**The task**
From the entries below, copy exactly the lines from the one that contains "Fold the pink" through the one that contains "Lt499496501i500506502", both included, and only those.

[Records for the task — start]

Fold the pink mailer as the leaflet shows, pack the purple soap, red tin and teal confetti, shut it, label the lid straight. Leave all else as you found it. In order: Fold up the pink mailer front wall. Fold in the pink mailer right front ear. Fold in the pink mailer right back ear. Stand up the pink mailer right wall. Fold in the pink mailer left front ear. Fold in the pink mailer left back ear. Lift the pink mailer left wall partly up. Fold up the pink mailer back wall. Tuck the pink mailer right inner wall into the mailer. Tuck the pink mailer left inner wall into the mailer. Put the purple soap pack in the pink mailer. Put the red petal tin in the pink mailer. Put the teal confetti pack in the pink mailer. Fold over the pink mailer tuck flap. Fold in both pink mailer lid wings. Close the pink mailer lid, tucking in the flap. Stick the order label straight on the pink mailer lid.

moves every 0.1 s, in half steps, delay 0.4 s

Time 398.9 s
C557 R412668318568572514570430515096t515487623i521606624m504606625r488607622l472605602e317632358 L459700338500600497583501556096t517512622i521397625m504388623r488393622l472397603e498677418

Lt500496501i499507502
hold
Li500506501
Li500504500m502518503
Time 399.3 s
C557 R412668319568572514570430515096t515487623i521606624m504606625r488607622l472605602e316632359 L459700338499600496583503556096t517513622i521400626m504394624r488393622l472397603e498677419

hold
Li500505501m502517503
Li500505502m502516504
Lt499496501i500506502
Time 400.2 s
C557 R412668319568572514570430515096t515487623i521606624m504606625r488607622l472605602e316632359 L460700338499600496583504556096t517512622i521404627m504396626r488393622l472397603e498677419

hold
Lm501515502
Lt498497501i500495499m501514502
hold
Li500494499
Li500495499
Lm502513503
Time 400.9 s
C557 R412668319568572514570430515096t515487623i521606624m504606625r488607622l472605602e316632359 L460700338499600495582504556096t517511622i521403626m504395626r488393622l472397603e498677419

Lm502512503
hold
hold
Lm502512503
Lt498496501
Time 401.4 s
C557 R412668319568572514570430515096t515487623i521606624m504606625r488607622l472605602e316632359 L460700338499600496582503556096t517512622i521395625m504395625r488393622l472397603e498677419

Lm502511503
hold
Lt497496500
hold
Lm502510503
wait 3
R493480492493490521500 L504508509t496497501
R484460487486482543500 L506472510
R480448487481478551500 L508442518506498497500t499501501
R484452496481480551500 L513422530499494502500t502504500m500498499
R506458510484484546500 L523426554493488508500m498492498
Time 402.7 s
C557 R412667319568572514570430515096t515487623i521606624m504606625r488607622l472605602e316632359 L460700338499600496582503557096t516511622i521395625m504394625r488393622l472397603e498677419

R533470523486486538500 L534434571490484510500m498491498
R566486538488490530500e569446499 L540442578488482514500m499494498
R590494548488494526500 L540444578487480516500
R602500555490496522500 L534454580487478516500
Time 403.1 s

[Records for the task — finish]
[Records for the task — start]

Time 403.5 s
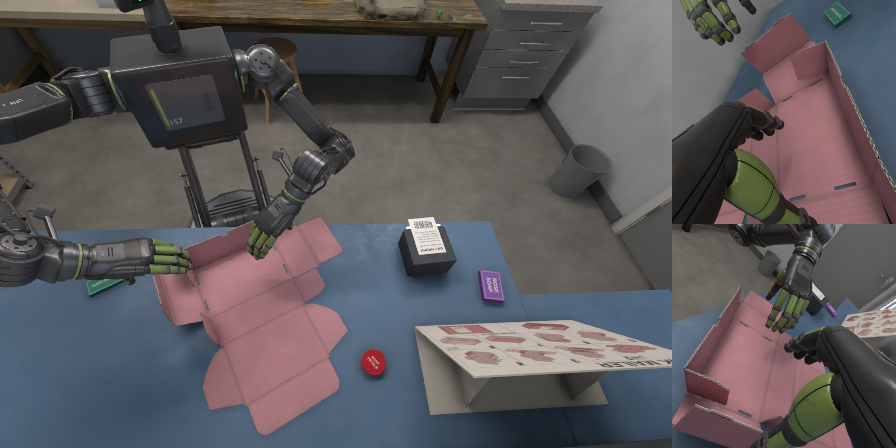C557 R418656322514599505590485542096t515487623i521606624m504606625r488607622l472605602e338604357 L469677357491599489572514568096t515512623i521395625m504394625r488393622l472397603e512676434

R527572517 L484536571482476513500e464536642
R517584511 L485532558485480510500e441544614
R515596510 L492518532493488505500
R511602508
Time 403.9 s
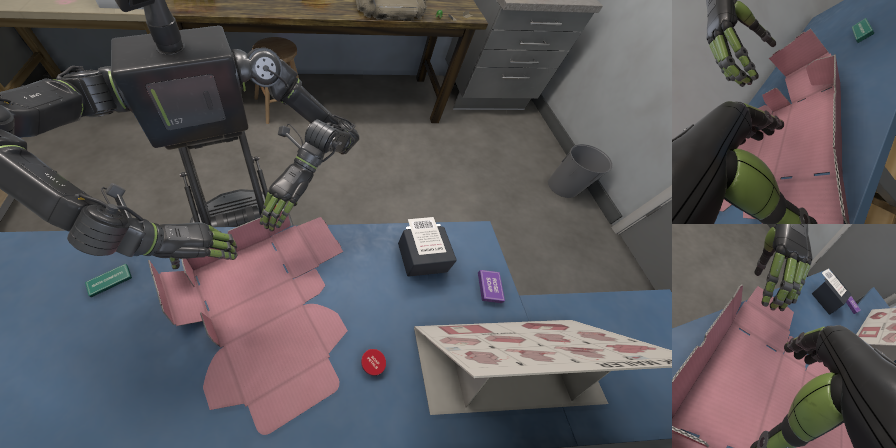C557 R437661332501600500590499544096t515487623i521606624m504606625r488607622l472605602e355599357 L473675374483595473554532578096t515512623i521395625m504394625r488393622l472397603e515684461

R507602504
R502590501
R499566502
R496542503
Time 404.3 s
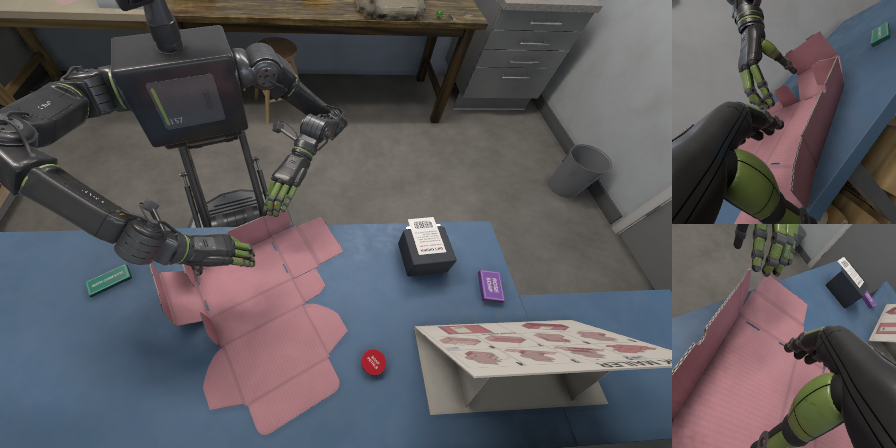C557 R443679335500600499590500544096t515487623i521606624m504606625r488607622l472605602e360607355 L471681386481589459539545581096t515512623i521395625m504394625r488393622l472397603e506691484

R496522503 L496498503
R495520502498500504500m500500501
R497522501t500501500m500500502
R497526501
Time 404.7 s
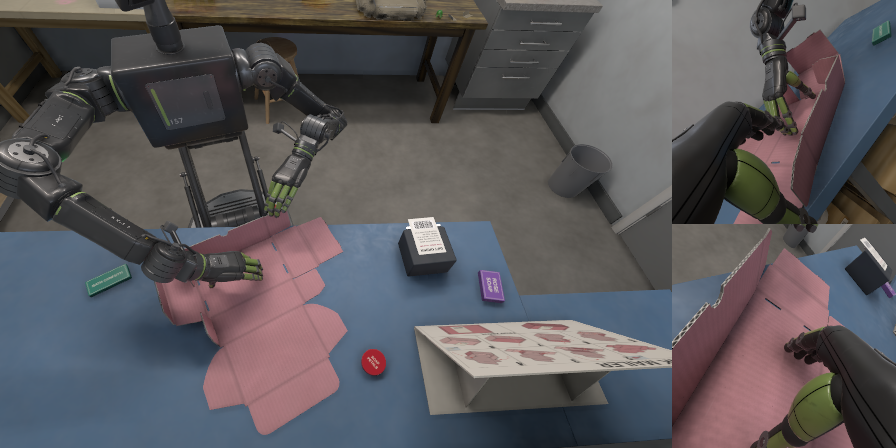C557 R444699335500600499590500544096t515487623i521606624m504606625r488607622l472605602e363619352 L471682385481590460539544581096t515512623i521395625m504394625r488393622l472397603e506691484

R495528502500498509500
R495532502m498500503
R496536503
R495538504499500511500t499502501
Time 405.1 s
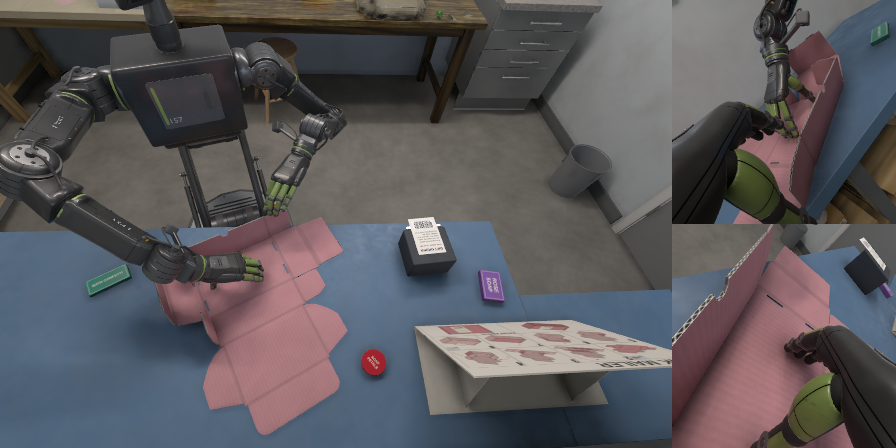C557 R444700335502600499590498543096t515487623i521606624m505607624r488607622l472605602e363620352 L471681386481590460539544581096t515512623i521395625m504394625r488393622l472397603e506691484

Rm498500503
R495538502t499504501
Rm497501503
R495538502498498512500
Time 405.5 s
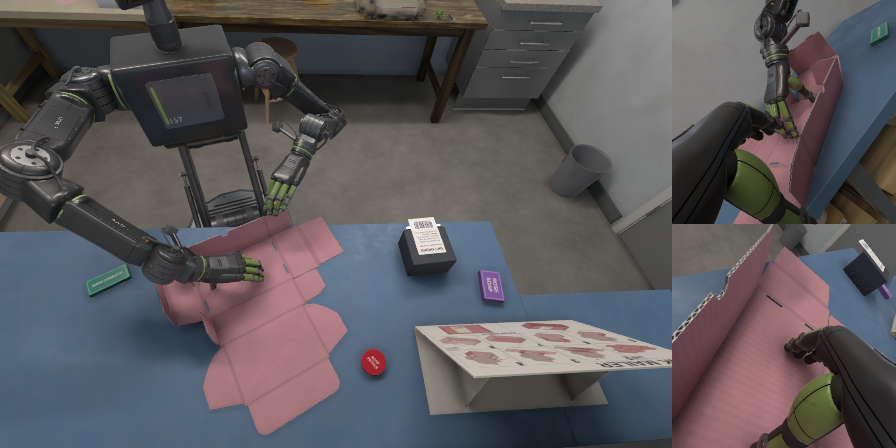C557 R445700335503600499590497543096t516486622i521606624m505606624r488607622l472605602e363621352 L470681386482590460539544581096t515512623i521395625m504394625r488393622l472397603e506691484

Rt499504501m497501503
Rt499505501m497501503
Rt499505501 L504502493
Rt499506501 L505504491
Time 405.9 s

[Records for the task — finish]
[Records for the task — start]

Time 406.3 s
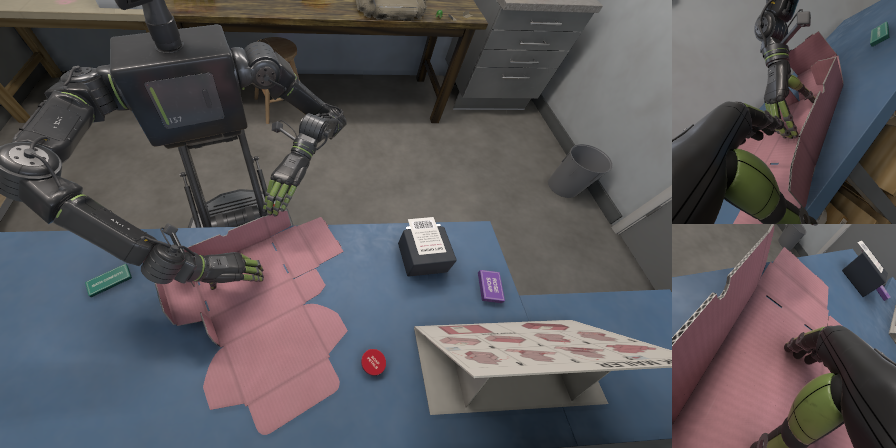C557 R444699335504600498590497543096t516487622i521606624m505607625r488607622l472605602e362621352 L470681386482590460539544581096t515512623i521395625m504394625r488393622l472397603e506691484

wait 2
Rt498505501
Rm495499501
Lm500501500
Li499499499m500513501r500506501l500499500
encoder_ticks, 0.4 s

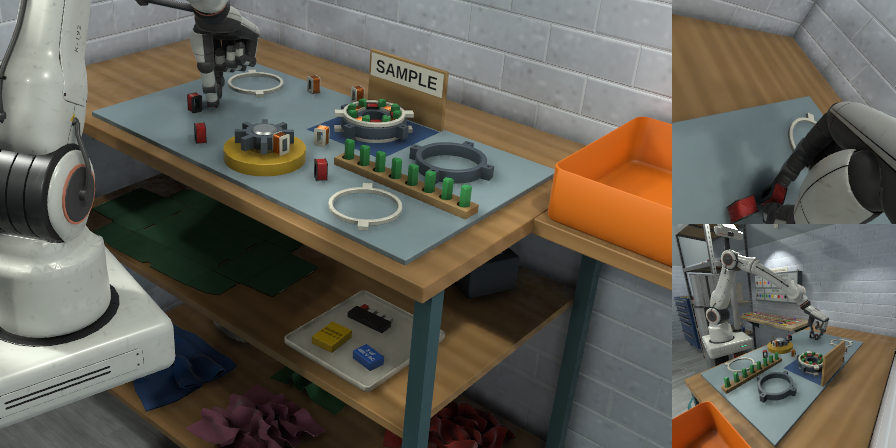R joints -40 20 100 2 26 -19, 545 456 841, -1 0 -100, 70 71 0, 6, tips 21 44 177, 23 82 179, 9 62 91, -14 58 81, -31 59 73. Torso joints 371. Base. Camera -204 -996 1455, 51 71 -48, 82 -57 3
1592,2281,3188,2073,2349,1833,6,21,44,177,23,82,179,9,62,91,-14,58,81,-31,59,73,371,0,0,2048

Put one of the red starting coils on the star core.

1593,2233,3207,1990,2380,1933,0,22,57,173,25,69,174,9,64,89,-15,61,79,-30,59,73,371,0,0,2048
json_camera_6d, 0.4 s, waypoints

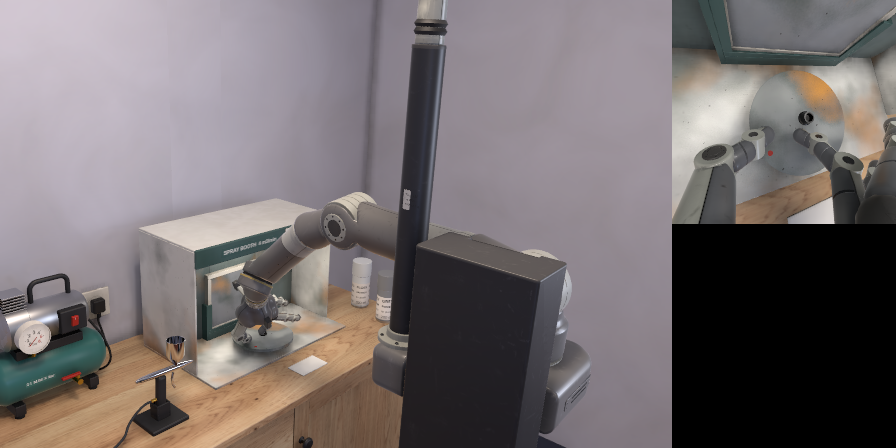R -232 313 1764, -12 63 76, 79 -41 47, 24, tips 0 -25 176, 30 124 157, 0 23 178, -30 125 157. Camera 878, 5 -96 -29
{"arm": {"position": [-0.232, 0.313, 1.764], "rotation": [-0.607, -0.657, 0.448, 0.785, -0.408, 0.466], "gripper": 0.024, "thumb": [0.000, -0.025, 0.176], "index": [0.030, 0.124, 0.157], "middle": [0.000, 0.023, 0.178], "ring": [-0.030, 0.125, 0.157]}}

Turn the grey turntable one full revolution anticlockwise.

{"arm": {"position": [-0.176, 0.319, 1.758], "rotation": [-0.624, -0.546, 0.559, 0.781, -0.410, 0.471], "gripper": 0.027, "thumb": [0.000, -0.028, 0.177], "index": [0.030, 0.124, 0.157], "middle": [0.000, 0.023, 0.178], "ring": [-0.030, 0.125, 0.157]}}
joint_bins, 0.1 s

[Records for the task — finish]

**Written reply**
Fold the pink mailer as the leaflet shows, pack the purple soap, red tin and teal confetti, shut it, label the lid straight. Leave all else as you found it. In order: Fold up the pink mailer front wall. Fold in the pink mailer right front ear. Fold in the pink mailer right back ear. Stand up the pink mailer right wall. Fold in the pink mailer left front ear. Fold in the pink mailer left back ear. Lift the pink mailer left wall partly up. Fold up the pink mailer back wall. Tuck the pink mailer right inner wall into the mailer. Tuck the pink mailer left inner wall into the mailer. Put the purple soap pack in the pink mailer. Put the red petal tin in the pink mailer. Put the teal confetti pack in the pink mailer. Fold over the pink mailer tuck flap. Fold in both pink mailer lid wings. Close the pink mailer lid, tucking in the flap. Stick the order label straight on the pink mailer lid.

moves every 0.1 s, in half steps, delay 0.4 s

Time 398.9 s
C557 R412668318568572514570430515096t515487623i521606624m504606625r488607622l472605602e317632358 L459700338500600497583501556096t517512622i521397625m504388623r488393622l472397603e498677418

Lt500496501i499507502
hold
Li500506501
Li500504500m502518503
Time 399.3 s
C557 R412668319568572514570430515096t515487623i521606624m504606625r488607622l472605602e316632359 L459700338499600496583503556096t517513622i521400626m504394624r488393622l472397603e498677419

hold
Li500505501m502517503
Li500505502m502516504
Lt499496501i500506502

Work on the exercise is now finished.